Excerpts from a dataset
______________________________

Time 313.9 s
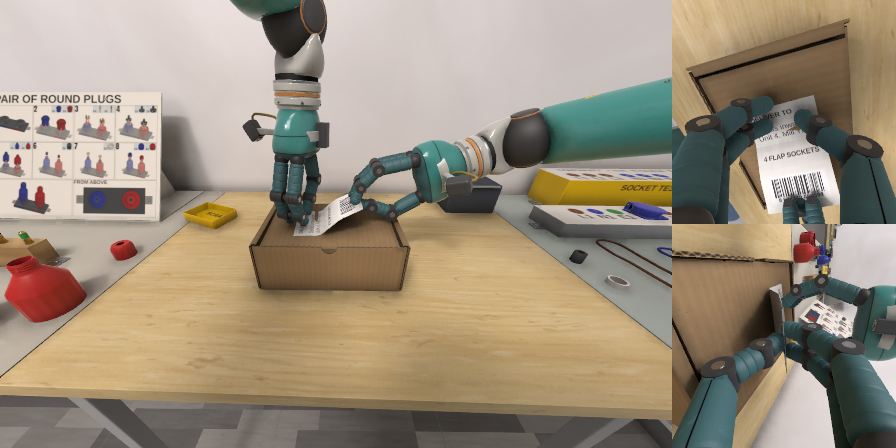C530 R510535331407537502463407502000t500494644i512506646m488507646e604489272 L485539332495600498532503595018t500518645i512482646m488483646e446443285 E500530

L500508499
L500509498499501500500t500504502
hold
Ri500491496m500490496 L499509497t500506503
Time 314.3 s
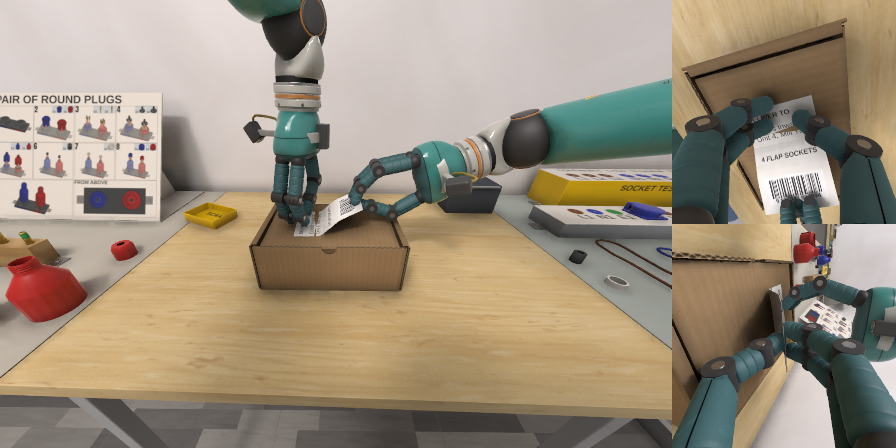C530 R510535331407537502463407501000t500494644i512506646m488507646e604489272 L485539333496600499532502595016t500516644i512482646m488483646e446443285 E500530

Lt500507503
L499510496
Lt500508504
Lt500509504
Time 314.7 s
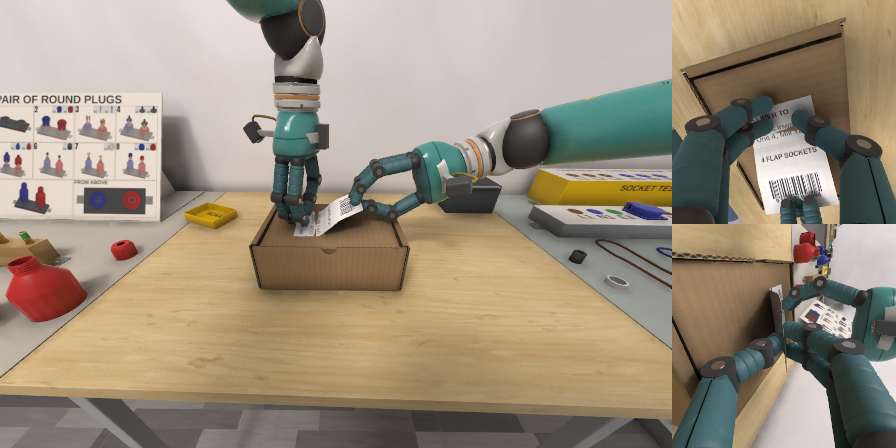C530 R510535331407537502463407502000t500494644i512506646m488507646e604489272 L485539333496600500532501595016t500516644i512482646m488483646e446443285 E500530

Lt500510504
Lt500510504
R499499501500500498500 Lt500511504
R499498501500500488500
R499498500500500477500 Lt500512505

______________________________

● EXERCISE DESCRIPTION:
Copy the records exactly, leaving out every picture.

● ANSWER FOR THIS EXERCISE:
Time 313.9 s
C530 R510535331407537502463407502000t500494644i512506646m488507646e604489272 L485539332495600498532503595018t500518645i512482646m488483646e446443285 E500530

L500508499
L500509498499501500500t500504502
hold
Ri500491496m500490496 L499509497t500506503
Time 314.3 s
C530 R510535331407537502463407501000t500494644i512506646m488507646e604489272 L485539333496600499532502595016t500516644i512482646m488483646e446443285 E500530

Lt500507503
L499510496
Lt500508504
Lt500509504
Time 314.7 s
C530 R510535331407537502463407502000t500494644i512506646m488507646e604489272 L485539333496600500532501595016t500516644i512482646m488483646e446443285 E500530

Lt500510504
Lt500510504
R499499501500500498500 Lt500511504
R499498501500500488500
R499498500500500477500 Lt500512505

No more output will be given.